Ante cada pregunta se pone seria: mira fijo, piensa la respuesta más justa, pero después afloja y la saca desde el corazón. "No me gusta que me digan actriz. Yo simplemente me considero un instrumento de María. Pongo mi cuerpo para ayudar a difundir el mensaje de la Virgen", aclara Marisol Islas Álvarez, la joven que desde hace seis ediciones encarna a Bernardita en la escenificación "El Mensaje de Lourdes", un clásico de verano en San Pedro de Colalao.

Bernardita -hoy Santa Bernardita- fue la niña de Lourdes (Francia) que presenció 18 apariciones de María. Las enfermedades y la incomprensión marcaron la vida de Bernardita, quien tenía 14 años cuando se encontró con la Virgen y tras lo cual se entregó a la vida religiosa. Marisol, de 29 años, representa a la débil niña ante unas 40.000 personas de toda la Argentina y de países vecinos. "Trato de no pensar en todo el público que está ahí afuera, pienso que Bernardita es la que mueve mi cuerpo", explica la joven odontóloga. Ella reparte sus días entre los consultorios y las misiones lourdistas.

Todo empezó "sin querer", dice Marisol. Sus visitas a la capilla de Lourdes, en el Colegio del Sagrado Corazón, eran habituales en su vida de estudiante santiagueña radicada en la provincia. Y cuando las cosas empezaron a oscurecerse en su vida, la fe en María empezó a crecer.

"Tuve un año malo. Se había muerto mi abuelo y me estaba yendo mal en la Facultad. Necesitaba sí o sí aprobar un parcial para regularizar una materia", recuerda. Entonces le propuso un "negocio" a la Virgen: "si aprobaba el parcial, yo compraba un montón de estampitas para repartir entre mis allegados", cuenta sonriente. La Virgen aceptó el trato y la Bernardita santiagueña cumplió con su parte. "Me fui a comprar las estampitas en la librería del colegio. La persona que me atendió estaba sorprendida por la cantidad que le pedía. Me preguntó para qué eran, le expliqué, me invitó a las reuniones que hacían del grupo de Lourdes y empecé a ir", relata.

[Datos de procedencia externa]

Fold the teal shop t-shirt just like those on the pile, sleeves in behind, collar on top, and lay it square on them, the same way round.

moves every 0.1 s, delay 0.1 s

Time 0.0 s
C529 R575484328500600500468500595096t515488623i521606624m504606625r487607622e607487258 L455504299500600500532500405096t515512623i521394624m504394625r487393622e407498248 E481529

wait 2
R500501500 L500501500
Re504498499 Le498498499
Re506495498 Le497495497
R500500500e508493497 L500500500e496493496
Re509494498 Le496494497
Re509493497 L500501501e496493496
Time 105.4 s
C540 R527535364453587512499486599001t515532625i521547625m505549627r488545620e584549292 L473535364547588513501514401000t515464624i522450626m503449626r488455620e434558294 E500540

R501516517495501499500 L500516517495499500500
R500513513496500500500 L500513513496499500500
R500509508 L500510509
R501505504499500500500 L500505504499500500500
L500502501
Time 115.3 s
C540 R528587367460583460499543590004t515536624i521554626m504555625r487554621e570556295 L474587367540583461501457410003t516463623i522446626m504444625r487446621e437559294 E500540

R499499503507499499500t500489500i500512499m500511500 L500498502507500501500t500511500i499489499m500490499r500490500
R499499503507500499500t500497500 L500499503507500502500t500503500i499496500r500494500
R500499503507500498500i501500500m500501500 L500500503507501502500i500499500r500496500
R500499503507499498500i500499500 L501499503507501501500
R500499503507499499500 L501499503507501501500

Marisol escuchaba historias, misionaba, estudiaba y analizaba los mensajes de la Virgen. Pero el cambio definitivo se produjo cuando vio por primera vez la escenificación en la Gruta de la Virgen, en San Pedro. "Ahí conocí la historia de Bernardita y fue muy especial, porque empecé a comprender el espíritu lourdista, a sentirme amada por Dios a través de María", explica Marisol, con los ojos vidriosos de fe.

Pasó de estudiosa y misionera a actriz al poco tiempo, y por una causa ajena. "La chica que hacía de Bernardita se enfermó y no iba a poder actuar. En el grupo me apuntaron a mí y les dije que se olvidaran, que ni loca lo hacía", cuenta divertida. Pero el sacrificio por el equipo, más su cuerpo pequeño que bien pasa por el de una nena de 14 años, la llevaron al enorme escenario. "Fue un flash. Es tan fuerte lo que siento cuando estoy ahí que una vez en una escena casi no pude salir porque no paraba de llorar de la emoción", recuerda la joven devota.

Marisol vive la megarepresentación como parte del trabajo misionero y en esos momentos trata de sentir lo que Bernardita cuando se le apareció María. Sin embargo, no piensa que alguna vez ella pueda vivir semejante experiencia. Finalizando la entrevista abre la invitación a todo el mundo: "la obra te renueva, la gente deja todo lo malo ahí y se lleva el espíritu gratificado".